MEDICAL BILLING - APPEALING DENIALS

Appealing Denials: Should you or should you not?

 

It’s time to put another rumor to rest in 2008.
 
This particular rumor has been circulating for some time among physician practices. May we finally let it rest in peace. What is this rumor? It is the rumor that says if you appeal a denial that you will be targeted for an audit or a delay in paying your claims. One study says that as many as 50% of denied claims are never resubmitted or appealed. Year after year medical providers leave money on the table of insurance companies. This helps the health insurance companies remain profitable while bankrupting the cash flow of your practice.
 
Appealing denied claims does not set you up for audits. In fact, your chances of success in an appeal are better than you think. Also the state of Ohio has prompt pay laws that insurers much adhere to so they cannot delay paying your claims without being subject to financial penalties.  In the good old days maybe you could afford to leave money on the table, but not today. With low reimbursements, high malpractice, high staff turnover and expenses rising, practices need every cent of their money.
 
Most denials fall within two categories: claim level denials and service level denials. Claim level denials involve the denial of the entire claim. Some of the most common are duplicate claim, patient not identified as our insured, date of death precedes date of service). Service level denials are claims where a portion of the claim is denied. Reasons can range from modifier invalid for procedure code to invalid diagnosis. Most service level denials are due to inadequate training of staff on the latest billing and coding regulations. 
 
The other problem is that although some practices have no problem appealing denials, they don’t where to start. The EOB’s that they receive are often coded with denial codes that don’t make sense even after you have read the explanation for it at the bottom of the page. Precious time must still be spent calling the insurance company and asking them to translate the meaning of the code in plain English.  Even then some of the reps can’t really explain it either or their explanations are confusing us even further. (My favorite is please refer to our website and after doing so, I find that the information is not there)
 
So let’s decode a few of the most common denials and how to appeal them. 
     

1.      These are non-covered services because this is not deemed a medical necessity by the payer.Medicare uses this code a lot. Other payers state the wording slightly differently. The good news is that you don’t need to appeal this denial with massive notes showing how necessary the service was for the patient. The code simply means that you didn’t use one of the diagnoses on their approved list for this CPT code. Sometimes providers are one digit off from the correct code. Go to their website and choose one of the diagnoses that they have approved on their list.
 
2.      Claim/service denied/reduced because this procedure/service is not paid separately or is included in the surgical fee.
 What they really mean is that you have chosen two procedure codes that are on the CCI list   that are not compatible.
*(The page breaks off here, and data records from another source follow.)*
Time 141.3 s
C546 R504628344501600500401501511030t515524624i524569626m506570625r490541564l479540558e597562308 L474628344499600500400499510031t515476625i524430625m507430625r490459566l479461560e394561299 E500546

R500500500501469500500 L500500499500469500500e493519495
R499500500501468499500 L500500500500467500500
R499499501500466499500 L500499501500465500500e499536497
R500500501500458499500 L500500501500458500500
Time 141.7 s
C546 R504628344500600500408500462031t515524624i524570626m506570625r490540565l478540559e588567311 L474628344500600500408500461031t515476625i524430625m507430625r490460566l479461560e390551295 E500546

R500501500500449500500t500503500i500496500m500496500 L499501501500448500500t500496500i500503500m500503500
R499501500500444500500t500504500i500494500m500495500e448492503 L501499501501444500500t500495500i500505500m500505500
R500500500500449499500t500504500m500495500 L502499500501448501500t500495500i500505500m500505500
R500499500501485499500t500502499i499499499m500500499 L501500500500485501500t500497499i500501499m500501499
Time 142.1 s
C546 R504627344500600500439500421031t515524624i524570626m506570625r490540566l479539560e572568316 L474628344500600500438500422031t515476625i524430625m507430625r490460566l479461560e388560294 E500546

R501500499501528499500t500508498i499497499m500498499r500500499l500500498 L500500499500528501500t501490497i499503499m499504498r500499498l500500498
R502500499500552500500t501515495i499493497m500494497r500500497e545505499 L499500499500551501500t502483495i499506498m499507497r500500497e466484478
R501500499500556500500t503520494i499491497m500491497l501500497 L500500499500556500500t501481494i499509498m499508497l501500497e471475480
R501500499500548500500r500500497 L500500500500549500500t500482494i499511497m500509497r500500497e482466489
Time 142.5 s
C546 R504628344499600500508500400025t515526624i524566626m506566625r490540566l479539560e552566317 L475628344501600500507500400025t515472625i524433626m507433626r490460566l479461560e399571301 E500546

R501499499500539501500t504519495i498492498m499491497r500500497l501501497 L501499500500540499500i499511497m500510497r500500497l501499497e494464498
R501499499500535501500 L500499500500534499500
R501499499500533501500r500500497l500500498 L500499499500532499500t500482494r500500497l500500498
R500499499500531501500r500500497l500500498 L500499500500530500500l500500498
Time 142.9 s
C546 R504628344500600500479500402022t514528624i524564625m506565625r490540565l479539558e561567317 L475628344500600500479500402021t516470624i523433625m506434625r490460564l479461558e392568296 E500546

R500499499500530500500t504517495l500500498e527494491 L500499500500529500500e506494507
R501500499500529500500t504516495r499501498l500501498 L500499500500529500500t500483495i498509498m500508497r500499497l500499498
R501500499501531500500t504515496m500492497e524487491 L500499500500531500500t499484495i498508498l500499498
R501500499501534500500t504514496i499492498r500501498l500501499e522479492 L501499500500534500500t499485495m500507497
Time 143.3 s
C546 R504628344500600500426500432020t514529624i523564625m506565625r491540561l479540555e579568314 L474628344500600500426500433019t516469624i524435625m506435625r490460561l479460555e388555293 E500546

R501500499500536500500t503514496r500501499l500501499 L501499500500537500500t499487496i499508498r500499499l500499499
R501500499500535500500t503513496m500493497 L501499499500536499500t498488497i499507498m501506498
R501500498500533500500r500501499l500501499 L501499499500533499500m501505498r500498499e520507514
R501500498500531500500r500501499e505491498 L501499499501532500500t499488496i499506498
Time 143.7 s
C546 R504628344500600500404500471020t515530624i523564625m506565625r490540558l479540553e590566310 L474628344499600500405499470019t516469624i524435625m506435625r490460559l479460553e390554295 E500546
Most insurance companies utilize the CCI edits and have them built into their computer logic. What are CCI edits? CCI or NCCI is the national correct coding initiative developed by CMS to create standard coding rules and make sure claims are not improperly paid. Every office should have a copy of these edits and you can download one free at http://www.cms.hhs.gov. The edits are listed by service categories because there are so many of them.  They will show which codes when billed together will be paid and which will not be paid. I recommend doing a self audit by taking your coding and comparing it to the tables. This may help you identify potentially thousands in lost earned income.
 
3.     Service pending or not considered. Requested information not received.  Unfortunately, you will have to call the insurance company on this one to find out what information they are talking about. It could be operative notes from you or a questionnaire asking about other insurance coverage or dependant eligibility that they sent to the patient. If they are requesting information from the patient, don’t assume that the patient has received notification and sent it in. Call the patient as a friendly reminder to get that information in to their insurance company.
 
Inevitably, your practice will want to prevent denials before they happen. This would include creating a process to avoid claim denials and a claims recovery process to address claims that deny. An ongoing process for monitoring trends in denials would be very beneficial. Remember, addressing denied claims is important and necessary to your bottom line.